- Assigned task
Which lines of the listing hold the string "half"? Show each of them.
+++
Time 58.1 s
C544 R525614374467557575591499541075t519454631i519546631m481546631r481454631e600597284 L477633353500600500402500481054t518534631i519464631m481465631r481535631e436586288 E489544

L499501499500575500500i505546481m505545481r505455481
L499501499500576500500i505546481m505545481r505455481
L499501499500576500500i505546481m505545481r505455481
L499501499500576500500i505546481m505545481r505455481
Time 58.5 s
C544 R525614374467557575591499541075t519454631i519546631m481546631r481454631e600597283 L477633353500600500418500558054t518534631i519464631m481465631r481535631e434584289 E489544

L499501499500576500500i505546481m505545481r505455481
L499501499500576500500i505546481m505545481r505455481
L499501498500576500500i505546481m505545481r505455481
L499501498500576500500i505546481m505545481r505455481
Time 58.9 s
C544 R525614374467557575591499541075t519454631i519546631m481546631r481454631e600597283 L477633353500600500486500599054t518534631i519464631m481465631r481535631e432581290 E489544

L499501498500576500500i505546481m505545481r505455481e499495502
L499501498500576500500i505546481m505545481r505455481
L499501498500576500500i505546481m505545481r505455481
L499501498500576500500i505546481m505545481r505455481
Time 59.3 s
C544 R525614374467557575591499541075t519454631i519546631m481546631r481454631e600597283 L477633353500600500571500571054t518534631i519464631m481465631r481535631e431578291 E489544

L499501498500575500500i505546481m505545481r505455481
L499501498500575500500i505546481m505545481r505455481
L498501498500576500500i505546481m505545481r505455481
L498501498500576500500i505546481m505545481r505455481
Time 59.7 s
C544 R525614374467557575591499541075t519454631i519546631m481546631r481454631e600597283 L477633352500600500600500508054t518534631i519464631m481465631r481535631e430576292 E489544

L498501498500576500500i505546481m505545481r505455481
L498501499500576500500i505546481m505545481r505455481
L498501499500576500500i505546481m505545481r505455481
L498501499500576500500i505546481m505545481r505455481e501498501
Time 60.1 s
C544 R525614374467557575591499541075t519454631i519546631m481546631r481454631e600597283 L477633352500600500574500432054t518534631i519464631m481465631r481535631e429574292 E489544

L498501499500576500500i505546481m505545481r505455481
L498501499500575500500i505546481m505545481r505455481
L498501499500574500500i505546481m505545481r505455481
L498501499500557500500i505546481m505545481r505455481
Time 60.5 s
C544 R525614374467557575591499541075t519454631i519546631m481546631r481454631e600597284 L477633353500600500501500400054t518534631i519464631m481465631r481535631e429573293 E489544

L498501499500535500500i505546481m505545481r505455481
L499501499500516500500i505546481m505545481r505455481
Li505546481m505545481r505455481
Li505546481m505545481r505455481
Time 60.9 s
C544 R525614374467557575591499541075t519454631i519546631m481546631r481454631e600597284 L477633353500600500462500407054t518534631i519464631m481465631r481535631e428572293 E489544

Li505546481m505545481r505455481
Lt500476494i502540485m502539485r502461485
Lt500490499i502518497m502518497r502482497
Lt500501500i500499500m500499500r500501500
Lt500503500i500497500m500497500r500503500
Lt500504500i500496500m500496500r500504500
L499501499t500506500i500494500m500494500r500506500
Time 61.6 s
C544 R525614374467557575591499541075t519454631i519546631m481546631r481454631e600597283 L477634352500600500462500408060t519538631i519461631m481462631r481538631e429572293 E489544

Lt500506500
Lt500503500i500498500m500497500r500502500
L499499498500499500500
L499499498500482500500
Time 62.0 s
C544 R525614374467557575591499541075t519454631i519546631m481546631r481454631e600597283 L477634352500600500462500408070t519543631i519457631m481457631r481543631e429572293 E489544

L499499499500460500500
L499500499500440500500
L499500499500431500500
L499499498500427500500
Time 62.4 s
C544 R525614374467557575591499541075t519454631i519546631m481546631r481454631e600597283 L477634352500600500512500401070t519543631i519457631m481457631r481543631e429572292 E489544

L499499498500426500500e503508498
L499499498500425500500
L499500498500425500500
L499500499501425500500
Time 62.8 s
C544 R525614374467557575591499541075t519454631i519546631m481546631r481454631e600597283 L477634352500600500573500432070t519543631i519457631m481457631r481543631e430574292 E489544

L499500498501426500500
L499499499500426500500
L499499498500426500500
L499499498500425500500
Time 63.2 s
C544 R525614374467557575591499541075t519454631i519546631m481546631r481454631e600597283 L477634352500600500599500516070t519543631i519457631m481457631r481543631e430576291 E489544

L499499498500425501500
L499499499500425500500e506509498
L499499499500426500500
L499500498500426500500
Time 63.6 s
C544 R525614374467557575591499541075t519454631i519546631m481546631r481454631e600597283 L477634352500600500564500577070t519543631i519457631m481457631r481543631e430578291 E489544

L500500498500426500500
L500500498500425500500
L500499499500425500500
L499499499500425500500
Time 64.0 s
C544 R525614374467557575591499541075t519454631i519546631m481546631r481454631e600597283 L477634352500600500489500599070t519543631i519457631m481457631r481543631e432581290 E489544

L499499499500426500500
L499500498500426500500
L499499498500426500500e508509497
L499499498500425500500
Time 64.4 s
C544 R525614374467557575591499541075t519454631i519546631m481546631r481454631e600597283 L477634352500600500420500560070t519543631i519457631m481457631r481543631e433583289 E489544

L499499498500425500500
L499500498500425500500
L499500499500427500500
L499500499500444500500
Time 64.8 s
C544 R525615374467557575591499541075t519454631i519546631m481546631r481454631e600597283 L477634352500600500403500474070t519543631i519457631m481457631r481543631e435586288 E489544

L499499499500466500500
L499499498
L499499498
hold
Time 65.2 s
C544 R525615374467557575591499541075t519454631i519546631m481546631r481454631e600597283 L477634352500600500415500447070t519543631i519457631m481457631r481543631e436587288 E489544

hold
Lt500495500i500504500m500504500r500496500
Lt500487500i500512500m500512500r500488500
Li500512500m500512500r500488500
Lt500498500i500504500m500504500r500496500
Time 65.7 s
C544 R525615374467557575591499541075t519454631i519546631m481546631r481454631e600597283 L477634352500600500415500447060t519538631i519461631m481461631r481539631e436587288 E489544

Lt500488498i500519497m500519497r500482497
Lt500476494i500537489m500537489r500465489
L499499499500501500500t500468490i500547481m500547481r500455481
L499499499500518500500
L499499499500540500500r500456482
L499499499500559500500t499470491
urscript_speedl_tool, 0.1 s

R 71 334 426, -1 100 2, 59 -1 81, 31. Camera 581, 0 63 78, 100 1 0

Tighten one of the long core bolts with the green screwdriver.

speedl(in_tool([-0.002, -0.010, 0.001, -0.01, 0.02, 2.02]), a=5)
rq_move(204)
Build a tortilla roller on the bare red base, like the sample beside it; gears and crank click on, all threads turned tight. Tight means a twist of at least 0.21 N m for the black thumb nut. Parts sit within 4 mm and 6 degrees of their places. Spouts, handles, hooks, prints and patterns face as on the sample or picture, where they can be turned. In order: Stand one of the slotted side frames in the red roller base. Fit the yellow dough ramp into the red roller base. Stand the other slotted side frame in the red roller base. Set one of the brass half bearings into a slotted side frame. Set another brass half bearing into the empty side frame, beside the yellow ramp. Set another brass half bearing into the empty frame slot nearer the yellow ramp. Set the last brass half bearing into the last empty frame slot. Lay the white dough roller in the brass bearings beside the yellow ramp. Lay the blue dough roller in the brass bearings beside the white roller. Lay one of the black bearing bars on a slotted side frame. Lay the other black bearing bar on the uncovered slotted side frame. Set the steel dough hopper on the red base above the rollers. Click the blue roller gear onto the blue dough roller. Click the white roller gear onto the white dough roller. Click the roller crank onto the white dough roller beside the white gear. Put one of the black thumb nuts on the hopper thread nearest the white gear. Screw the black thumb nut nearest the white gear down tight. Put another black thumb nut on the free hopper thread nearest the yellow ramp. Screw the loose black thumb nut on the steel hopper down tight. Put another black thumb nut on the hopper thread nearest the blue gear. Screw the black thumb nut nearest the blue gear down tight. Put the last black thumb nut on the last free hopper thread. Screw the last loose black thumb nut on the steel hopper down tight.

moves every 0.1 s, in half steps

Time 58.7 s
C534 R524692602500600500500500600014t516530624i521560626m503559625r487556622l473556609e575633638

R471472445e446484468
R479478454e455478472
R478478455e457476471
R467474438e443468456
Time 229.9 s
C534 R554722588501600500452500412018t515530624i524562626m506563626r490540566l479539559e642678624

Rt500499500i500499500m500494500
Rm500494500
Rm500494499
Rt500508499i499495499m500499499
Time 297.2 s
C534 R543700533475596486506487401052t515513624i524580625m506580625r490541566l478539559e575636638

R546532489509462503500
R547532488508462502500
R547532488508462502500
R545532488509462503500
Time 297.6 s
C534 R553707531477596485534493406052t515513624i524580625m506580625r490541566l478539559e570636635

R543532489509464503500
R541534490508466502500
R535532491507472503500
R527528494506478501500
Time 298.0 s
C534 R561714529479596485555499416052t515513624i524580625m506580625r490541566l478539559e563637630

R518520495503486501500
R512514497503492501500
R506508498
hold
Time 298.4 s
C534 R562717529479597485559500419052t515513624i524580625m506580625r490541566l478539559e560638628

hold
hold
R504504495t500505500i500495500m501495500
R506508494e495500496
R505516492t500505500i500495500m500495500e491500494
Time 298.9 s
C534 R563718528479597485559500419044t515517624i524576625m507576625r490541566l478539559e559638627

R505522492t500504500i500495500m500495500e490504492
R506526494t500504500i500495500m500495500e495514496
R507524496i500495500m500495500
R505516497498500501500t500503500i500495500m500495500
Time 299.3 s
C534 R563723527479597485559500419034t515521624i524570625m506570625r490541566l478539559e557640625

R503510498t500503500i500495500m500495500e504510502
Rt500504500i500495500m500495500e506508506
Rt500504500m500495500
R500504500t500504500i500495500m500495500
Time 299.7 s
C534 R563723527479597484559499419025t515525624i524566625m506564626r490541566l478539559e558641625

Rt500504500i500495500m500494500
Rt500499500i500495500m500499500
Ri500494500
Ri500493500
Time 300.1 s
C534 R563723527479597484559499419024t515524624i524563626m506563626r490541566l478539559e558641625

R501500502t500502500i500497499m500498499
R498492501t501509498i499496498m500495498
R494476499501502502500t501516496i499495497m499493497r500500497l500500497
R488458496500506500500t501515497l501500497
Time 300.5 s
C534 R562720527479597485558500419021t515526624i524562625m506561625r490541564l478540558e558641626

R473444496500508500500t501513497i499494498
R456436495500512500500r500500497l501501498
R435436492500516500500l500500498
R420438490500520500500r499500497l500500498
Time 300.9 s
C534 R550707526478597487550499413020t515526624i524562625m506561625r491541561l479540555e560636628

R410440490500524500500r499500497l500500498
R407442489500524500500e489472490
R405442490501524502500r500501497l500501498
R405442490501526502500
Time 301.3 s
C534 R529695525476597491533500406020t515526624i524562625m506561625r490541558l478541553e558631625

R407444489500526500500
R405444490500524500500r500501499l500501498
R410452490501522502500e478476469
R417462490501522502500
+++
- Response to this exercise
Build a tortilla roller on the bare red base, like the sample beside it; gears and crank click on, all threads turned tight. Tight means a twist of at least 0.21 N m for the black thumb nut. Parts sit within 4 mm and 6 degrees of their places. Spouts, handles, hooks, prints and patterns face as on the sample or picture, where they can be turned. In order: Stand one of the slotted side frames in the red roller base. Fit the yellow dough ramp into the red roller base. Stand the other slotted side frame in the red roller base. Set one of the brass half bearings into a slotted side frame. Set another brass half bearing into the empty side frame, beside the yellow ramp. Set another brass half bearing into the empty frame slot nearer the yellow ramp. Set the last brass half bearing into the last empty frame slot. Lay the white dough roller in the brass bearings beside the yellow ramp. Lay the blue dough roller in the brass bearings beside the white roller. Lay one of the black bearing bars on a slotted side frame. Lay the other black bearing bar on the uncovered slotted side frame. Set the steel dough hopper on the red base above the rollers. Click the blue roller gear onto the blue dough roller. Click the white roller gear onto the white dough roller. Click the roller crank onto the white dough roller beside the white gear. Put one of the black thumb nuts on the hopper thread nearest the white gear. Screw the black thumb nut nearest the white gear down tight. Put another black thumb nut on the free hopper thread nearest the yellow ramp. Screw the loose black thumb nut on the steel hopper down tight. Put another black thumb nut on the hopper thread nearest the blue gear. Screw the black thumb nut nearest the blue gear down tight. Put the last black thumb nut on the last free hopper thread. Screw the last loose black thumb nut on the steel hopper down tight.
moves every 0.1 s, in half steps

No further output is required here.